What is your position on outdoor rock concerts that go on all day and into the night? How about co-ed camping? Any thoughts on cliff jumping, white water rafting, or setting off fireworks? Many teens, possibly yours, will be asked to participate in these sorts of activities this summer. If you haven’t already now might be a good time to figure out if and when you want to draw the line.
It should be said right at the start that every summer thousands of teens across the country engage in what nervous adults might call risky activities but come to no harm. The chances that your kid will be injured or will injure someone else while having fun with her friends are very, very small. These sorts of sad events make the news because they are news: they don’t happen all that often.
And while every parent worries and might want to keep her child locked in a cave until age twenty-five, we all know that teens must have opportunities to make decisions and weigh risks. The brain’s prefrontal cortex – the area responsible for planning ahead and seeing the possible consequences of an action – undergoes tremendous development in adolescence. But in order to make that development happen, a teen must have plans to make, plans that could result in serious consequences if not thought all the way through. So to keep from stunting your child’s brain development, he must make his own decisions and see what the results are. You can’t keep your child safe by doing all the thinking for him.
But there’s no need to step back and let the chips fall where they may. You can be proactive, in preparing your teen to make big decisions, in knowing what you think she can handle and in laying down the ground rules early. Here are some thoughts.
- Be prepared. Make sure you know who your child’s friends are (first and last names). Make certain your child knows that you are there for him, no matter what, and that he should call you if he gets into trouble, no matter when. Despite the costs and other issues, your teen should probably have a cell phone so he’s not dependent on using the phone of someone else. Know if your child is a good swimmer. Make sure your child – boy or girl – knows how babies are made and how to keep from accidentally making one.
- Establish some basic rules about driving. The most dangerous place for your teen and her friends is a car. Even if your child doesn’t drive and her friends are too young to drive, realize that she may find herself in a car with a teen driver and a whole lot of other kids. If your child does drive, realize that she will be pressured to give rides to her friends and that no matter how good a driver she is when you’re riding along, she will be a worse driver with other kids in the car. So establish some rules and practice some scripts – things she can say when she turns down an offer of a ride or when she declines to give a kid a ride. Let her know how many people she can have in the car if she’s driving (your state may have laws about this).
- Establish a curfew and hold your teen to it. Whether curfew is 10 pm or 2 am, be ready to check to see that it’s observed. If your child isn’t home at the appointed hour, call his cell phone. Meet him at the door when he finally shows up. Being the parent of a teen means being up at night just as much as being the parent of a newborn is. Let your kid know you’re paying attention.
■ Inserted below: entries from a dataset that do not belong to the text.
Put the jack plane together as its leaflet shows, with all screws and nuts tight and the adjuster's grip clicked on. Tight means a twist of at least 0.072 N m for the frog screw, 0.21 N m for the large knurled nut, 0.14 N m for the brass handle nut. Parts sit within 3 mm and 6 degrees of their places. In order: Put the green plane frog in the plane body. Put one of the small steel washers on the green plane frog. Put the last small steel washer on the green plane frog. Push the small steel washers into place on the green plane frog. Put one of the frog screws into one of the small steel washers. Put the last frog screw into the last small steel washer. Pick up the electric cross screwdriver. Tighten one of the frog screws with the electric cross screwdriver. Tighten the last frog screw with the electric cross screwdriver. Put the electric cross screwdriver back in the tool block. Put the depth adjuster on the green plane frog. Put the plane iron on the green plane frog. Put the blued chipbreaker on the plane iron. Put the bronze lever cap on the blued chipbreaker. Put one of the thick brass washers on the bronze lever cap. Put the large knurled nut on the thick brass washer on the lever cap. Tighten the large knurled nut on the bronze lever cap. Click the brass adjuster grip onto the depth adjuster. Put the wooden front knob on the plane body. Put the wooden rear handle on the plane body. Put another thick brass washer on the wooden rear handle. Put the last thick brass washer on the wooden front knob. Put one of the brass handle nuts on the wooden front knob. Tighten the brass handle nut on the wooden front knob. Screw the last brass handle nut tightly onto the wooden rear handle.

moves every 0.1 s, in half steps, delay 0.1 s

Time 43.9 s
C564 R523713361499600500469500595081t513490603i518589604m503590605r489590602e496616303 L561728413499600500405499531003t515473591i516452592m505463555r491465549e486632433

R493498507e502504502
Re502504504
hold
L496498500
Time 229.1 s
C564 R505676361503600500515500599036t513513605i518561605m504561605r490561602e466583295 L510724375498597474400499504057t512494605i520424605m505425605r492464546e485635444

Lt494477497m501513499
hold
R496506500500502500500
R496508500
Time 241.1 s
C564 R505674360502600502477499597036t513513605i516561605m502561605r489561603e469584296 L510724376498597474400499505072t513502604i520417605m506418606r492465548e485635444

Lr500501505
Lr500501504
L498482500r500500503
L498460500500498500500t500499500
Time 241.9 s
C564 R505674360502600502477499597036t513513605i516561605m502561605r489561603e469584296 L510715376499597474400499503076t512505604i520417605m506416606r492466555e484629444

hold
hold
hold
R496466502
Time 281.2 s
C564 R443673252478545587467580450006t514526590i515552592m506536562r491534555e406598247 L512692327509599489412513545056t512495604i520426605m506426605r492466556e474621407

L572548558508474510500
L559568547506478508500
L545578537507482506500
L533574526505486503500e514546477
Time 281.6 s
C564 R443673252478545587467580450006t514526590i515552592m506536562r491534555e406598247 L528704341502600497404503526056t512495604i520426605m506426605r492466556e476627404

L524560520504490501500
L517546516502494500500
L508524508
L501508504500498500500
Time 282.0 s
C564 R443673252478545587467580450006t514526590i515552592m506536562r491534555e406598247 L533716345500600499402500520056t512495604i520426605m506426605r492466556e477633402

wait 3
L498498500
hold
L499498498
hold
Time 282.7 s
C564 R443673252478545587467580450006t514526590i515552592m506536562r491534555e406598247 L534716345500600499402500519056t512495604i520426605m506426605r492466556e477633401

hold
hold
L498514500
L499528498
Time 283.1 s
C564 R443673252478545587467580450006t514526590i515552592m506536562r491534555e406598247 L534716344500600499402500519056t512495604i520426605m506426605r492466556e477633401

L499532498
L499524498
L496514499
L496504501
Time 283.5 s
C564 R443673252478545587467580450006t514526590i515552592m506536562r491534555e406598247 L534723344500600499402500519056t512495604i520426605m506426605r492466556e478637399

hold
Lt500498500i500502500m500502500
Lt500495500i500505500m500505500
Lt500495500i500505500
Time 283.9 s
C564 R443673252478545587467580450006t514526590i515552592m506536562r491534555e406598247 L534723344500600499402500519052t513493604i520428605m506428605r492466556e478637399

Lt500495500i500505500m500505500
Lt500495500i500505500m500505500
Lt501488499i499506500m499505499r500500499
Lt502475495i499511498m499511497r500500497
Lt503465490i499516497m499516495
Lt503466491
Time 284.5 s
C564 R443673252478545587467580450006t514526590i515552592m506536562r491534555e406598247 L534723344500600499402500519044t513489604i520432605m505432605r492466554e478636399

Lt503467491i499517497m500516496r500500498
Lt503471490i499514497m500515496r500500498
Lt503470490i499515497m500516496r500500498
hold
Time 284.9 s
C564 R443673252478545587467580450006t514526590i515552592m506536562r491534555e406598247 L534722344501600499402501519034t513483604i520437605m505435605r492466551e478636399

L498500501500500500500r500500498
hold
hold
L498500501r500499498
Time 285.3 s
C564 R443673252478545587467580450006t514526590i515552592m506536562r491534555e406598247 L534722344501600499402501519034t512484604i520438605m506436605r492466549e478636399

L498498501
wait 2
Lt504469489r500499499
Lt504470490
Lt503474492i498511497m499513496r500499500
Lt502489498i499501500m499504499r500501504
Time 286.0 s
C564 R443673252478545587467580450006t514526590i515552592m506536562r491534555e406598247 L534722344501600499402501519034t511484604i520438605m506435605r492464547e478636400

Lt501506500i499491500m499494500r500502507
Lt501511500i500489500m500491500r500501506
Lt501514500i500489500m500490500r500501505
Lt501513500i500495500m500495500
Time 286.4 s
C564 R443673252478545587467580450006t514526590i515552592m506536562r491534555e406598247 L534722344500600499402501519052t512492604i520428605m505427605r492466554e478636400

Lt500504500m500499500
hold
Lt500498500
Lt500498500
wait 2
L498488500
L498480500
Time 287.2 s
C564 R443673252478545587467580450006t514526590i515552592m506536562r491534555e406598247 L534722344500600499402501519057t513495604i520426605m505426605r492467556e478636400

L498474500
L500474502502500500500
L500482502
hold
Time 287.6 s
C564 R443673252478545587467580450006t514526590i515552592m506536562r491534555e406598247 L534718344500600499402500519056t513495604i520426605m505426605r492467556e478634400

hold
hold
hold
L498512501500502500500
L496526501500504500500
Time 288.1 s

- Require an itinerary. Before your teen heads out the door, know who she’s going to be with, where they all are going, how they’ll get there, what they plan to do, and when she plans to be home. Naturally, your teen will tell you that she doesn’t know. Naturally, she may tell you about plans that never happen, even about things she has no intention of doing but that she thinks will sound good. The itinerary you hear may be far from the truth. But asking her to tell it to you will make an impression. It’s a way of emphasizing that you care.
- If you think it’s unsafe, don’t permit it. Remember that teens feel a lot of pressure to go along with whatever the crowd does. It’s difficult for a teen to refuse to do something he’d rather not without looking like a baby or a coward. So help him out. Tell him no. Give your child the ability to say “My dad would kill me if I did that!” It might be just what he needs to stand up for his true feelings.
Realize, though, that what you permit and what you don’t may not matter. Your child may very well do exactly what she wants despite your prohibitions. So do what you can to prepare your child to be safe, to use her head, and to make her own (good) decisions. Summer is the time your teen is most likely to get into situations she didn’t expect and might not know how to handle. Figure out ahead of time how to help her be ready and how to still have lots of fun.